Kopf runter und dem See entlang brausen ist bloss eine Fähigkeit, die auf den WM-Strecken gefragt ist – nämlich ganz zum Schluss. Die Elite der Männer bewältigt nach dem Start auf der Offenen Rennbahn in Oerlikon auf den 46,1 km 413 Höhenmeter. Wegen einer Steigung samt Gegensteigung im Mittelteil gilt es, die Kräfte einzuteilen. Insgesamt sind die Allrounder im Vorteil. Die Frauen starten in Gossau und haben bis zum Ziel am Sechseläutenplatz knapp 30 km zu bewältigen.
Wer sind die Favoritinnen?
Lotte Kopecky geht am Sonntagmittag als Europameisterin an den Start. Die 28-Jährige hat Lust auf mehr, sie würde als erste Belgierin überhaupt Weltmeisterin in dieser Disziplin werden. Ihre grössten Rivalinnen sind die Australierin Grace Brown, die Olympiasiegerin von Paris, Ellen van Dijk und Demi Vollering aus den Niederlanden sowie die Titelverteidigerin Chloé Dygert, die als Dritte in Paris auf dem Olympia-Podest stand und 2019 bereits einmal Zeitfahr-Weltmeisterin war.
Was ist von den Schweizer Frauen zu erwarten?
Das Fehlen von Marlen Reusser wiegt schwer. Ein Podestplatz liegt nicht drin, selbst die Top Ten sind schwer zu erreichen. Die Bündnerin Elena Hartmann, die Olympia-17. von Paris, vertritt die Schweizer Farben. Auch Jasmin Liechti startet. Die Bernerin wird allerdings als U23-Athletin gewertet. In Rennen der Frauen werden im Gegensatz zu den Männern zwei Medaillensätze vergeben. Das U23-Zeitfahren der Männer mit dem Schweizer Hoffnungsträger Jan Christen findet am Montag statt.
Seit wann gibt es globale Titelkämpfe im Zeitfahren?
Das Einzelzeitfahren an Weltmeisterschaften existiert seit der WM 1994 in Catania auf Sizilien – in allen Kategorien.

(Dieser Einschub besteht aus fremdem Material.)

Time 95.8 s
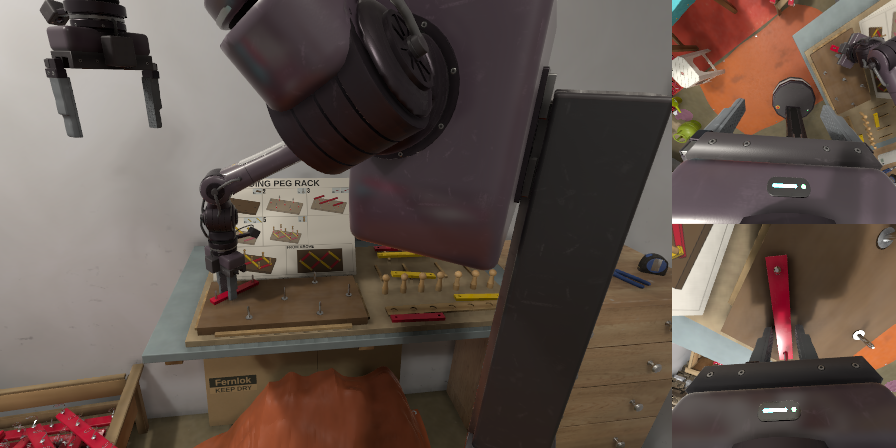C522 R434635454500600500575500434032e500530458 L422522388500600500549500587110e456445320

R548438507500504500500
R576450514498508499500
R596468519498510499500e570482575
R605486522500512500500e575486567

Dafür entfiel ab 1995 das Mannschaftszeitfahren, das seit 1962 bestand. Die Tradition der Team-Wettkämpfe wurde erst ab 2012 wieder in verschiedenen Formaten aufgenommen. Seit 2019 hat sich die Mixed-Staffel etabliert.
Was sagt der Blick auf den ewigen Medaillenspiegel?
Dank Fabian Cancellara mit den vier WM-Goldmedaillen zwischen 2006 und 2010 taucht die Schweiz bei den Männern gar an zweiter Stelle auf. Den fünften Titel steuerte Alex Zülle 1996 bei. Stefan Küng mit Silber und Bronze, Tony Rominger mit Bronze sowie dreimal Platz 3 durch Cancellara ergeben elf Medaillen bei den Männern. Die Schweizer Frauen stehen mit neun Podestplätzen ebenfalls sehr gut da: Karin Thürig (2 Gold, 1 Silber, 1 Bronze), Nicole Brändli (2 Silber) und Marlen Reusser (2 Silber, 1 Bronze) verantworten dies.